The Mountaineers The Mountaineers
September 10, 2021
10 Essential Questions: Twyla Sampaco

Get to know this week's member spotlight!

Name Twyla Sampaco
Hometown The Greater Seattle area. Ok fine, Bellevue
Member Since September 2015
Occupation Artist Adventuress! I write and do analog film photography.
Favorite Activities Backpacking and moderate trad

10 essential questions:

How did you get involved with The Mountaineers?

I took the navigation course in preparation for a long, off-trail scrambling trip. It was like drinking from a firehose, the field trip was a rainy sufferfest, and the other students were loving it. Obviously, I was hooked. I signed up for the Basic Alpine Climbing Course and have suffered outside with you sickos ever since.

What motivates you to get outside with us?

Mountains, please. I'm bipolar, so I never know when my joy and contentment will be pulled out from under me by a depressive episode. Going outdoors and taking photos helps by keeping me active and full of endorphins, and by providing undeniably gorgeous things to take photos of. Even depressed Twyla can't argue with photographic evidence of delicious splitters and good company at Indian Creek.

I also like that for the most part, I can trust the people I meet through The Mountaineers to have a basic technical understanding of safety and systems.

What's your favorite Mountaineers memory?

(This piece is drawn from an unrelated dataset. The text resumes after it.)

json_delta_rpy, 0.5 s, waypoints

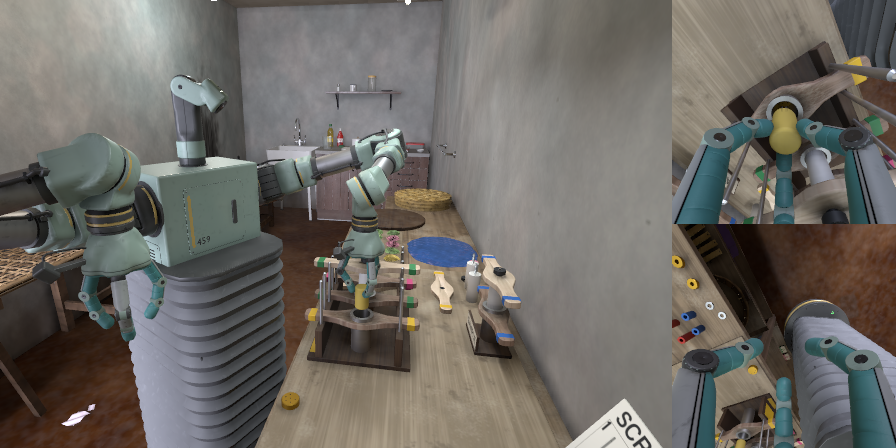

Climbing the DC route on Rainier. At the time, Rainier felt like an easy, though time-intensive, conga line compared to some of the wilder adventures that year that required more navigation. Now that I don't really do glaciers anymore, I can recognize the achievement of climbing so hard that season that Rainier felt like a walk in the park.

Who/what inspires you?

I focus on building a more inclusive outdoor environment for QTBIPOC [Queer, Trans, Black, Indigenous, and People of Color] and WOC [Women of Color]. I also like to reassure new mountaineers that you don't have to be sending the gnar to be a valid climber. Climbing culture was built on colonialist and patriarchal attitudes of "conquering" and "claiming." It feels like resistance to exist happily and unapologetically as a little, queer, brown, Asian lady who wants to climb moderate trad. I'm not trying to tame or conquer a thing, because none of this belongs to me — we’re recreating on stolen land. I'm not unique in this perspective, but when I was new to climbing, I found the dominant culture pretty stressful and antithetical to who I am.

As a donor and volunteer-supported organization, The Mountaineers is based on community support. How have you paid it forward, or how have you benefited from someone else paying it forward?

I've volunteered as an instructor for rock courses, and coordinated Beta & Brews. From those experiences, I've decided to spend this winter developing a new event series focused on centering QTBIPOC outdoor perspectives and adventures.

What does adventure mean to you?

Going into the world and enriching my experience and my art with an element of chaos. Sometimes that means fighting my depression and doing Tiger Mountain. Other times, that means the Sierra High Route.


Sunrise or sunset? Sunset
Smile or game face? Smile
What's your 11th Essential? My Minolta XD, Xena.
What’s your happy place? Sleeping in the back of my Subaru! Clearly something iconic is happening in the morning!
Post-adventure meal of choice? Of choice, Laphroiag. In practicality, eating too much at München Haus and asking if anyone wants to go across the street for gelato.
If you could be a rockstar at any outdoor activity overnight, what would it be? Aid and big wall climbing. It sounds time consuming and expensive, so if I could get it out of the way in one night, I'd like that.

This article originally appeared in our Fall 2021 issue of Mountaineer Magazine. To view the original article in magazine form and read more stories from our publication, visit our magazine archive.

Lead image of Twyla Sampaco.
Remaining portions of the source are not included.